Credible takeaways
- A cosigner is someone who shares legal responsibility for a loan and agrees to make the payments if the primary borrower can't.
- Adding a cosigner with strong credit can help you qualify for a loan or get better terms, like a lower interest rate.
- If the primary borrower defaults on the loan, the cosigner's credit score can be negatively affected.
- In some cases, you might be able to remove a cosigner from your loan through cosigner release or refinancing the loan.
When you apply for a loan or credit card, the lender considers various aspects of your finances to ensure you're a reliable borrower. Unfortunately, a bad credit score, lack of credit, or low income can prevent you from getting approved. However, you might have the option of applying with a cosigner to improve your chances.

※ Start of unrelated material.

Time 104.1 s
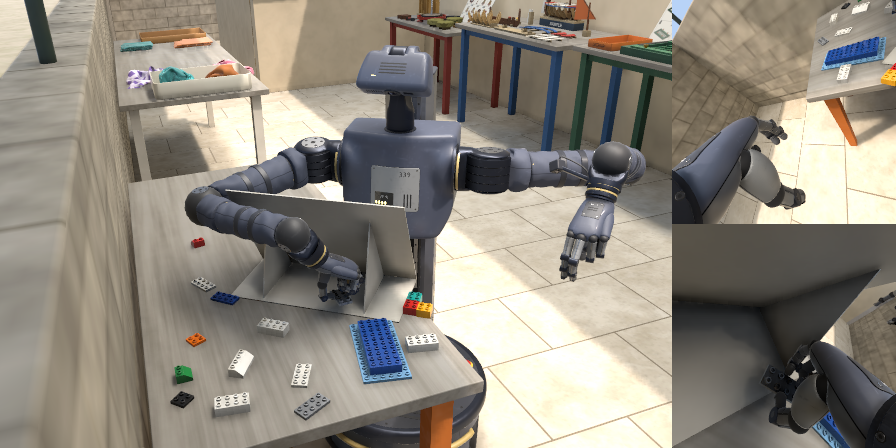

Applying with a cosigner can be extremely advantageous for you as a borrower, but it also comes with risks, especially for the cosigner. That's why it's important to weigh both the benefits and the potential risks before deciding if cosigning is the right move for you.
What is a cosigner?
A cosigner is someone who agrees to take on responsibility for someone else's debt. When you apply for a loan with a cosigner, the cosigner promises the lender that if the primary borrower can't make the payments, they'll step in to meet that obligation.
“This assurance can be crucial in getting the loan approved or securing better terms,” says Steven Glick, a licensed mortgage loan officer and director of mortgage sales at HomeAbroad.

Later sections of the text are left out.